Economist’s Gaza gaffe speaks volumes

An Economist article (Israel’s angsty 75th anniversary”, April 25) provides a relatively unproblematic analysis of Israel’s strengths, weaknesses and challenges.  However, on the issue of the country’s West Bank and Gaza-related security challenges, it descends to ahistorical cliches which, rather than enlightening readers, grossly misleads them.

Here are the relevant paragraphs:

Meanwhile the Palestinians are undergoing their own changes. The un projects that the population of the occupied territories will more than double by 2050, to 9.5m. Half (4.7m) will live in Gaza, a besieged, impoverished wedge of land barely able to support its current 2m inhabitants.

Predicting the future, in the Middle East, can seem a fool’s game. But some of the trends in Israel’s future look ominous. Demographic changes will hurt both the army and the advanced part of Israel’s economy. A rising right will be loth to give up the occupied territories

For starters, as they of course know, Israel withdrew every civilian and soldier from Gaza in 2005, and, since 2007, the territory has been ruled by the terror group Hamas.  In fact, CAMERA and CAMERA UK have prompted corrections at media outlets over the years which had initially claimed that it is still occupied.

But, the final sentence – an assertion based on their previous false claim about Gaza being “occupied” – represents a far more egregious distortion.

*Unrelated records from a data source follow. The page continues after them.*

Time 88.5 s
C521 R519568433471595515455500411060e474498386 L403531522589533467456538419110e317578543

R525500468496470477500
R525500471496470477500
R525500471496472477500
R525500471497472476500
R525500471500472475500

The country’s painful 2005 disengagement, initiated by Ariel Sharon, a right-wing prime minister, was predicated upon the premise that Israel’s withdrawal from the territory would rob Palestinian extremists of their political capital, deprive them of their putative justification for engaging in terror attacks, and would be good for security.

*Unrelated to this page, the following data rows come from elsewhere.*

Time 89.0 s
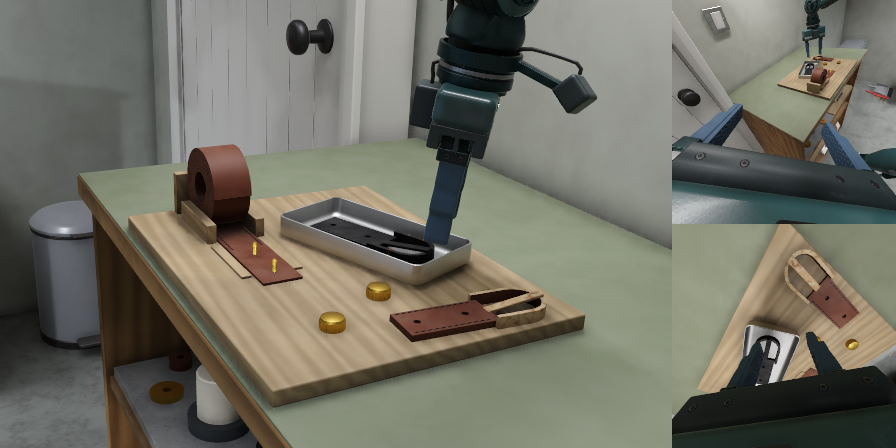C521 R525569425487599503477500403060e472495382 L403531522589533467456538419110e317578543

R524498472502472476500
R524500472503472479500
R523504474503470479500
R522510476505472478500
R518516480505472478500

That clearly didn’t happen – as a plurality of Palestinians voted, despite Israel’s withdrawal, for Hamas, the Islamist extremist party dedicated to the Jewish state’s destruction.  Since then, there have been multiple wars and thousands upon thousands of rockets fired at Israeli cities by Hamas and other terror groups.  The conventional wisdom about the Israeli-Palestinian conflict, that territorial concessions will necessarily deliver peace, was blown to bits.

It’s just not “the right” that – due to the impact of the Gaza withdrawal, the Palestinian leadership’s refusal to make peace and the five-year campaign of Palestinian terror known as the 2nd Intifada – remains skeptical that relinquishing more land would end the conflict. It’s the overwhelming majority of Israelis.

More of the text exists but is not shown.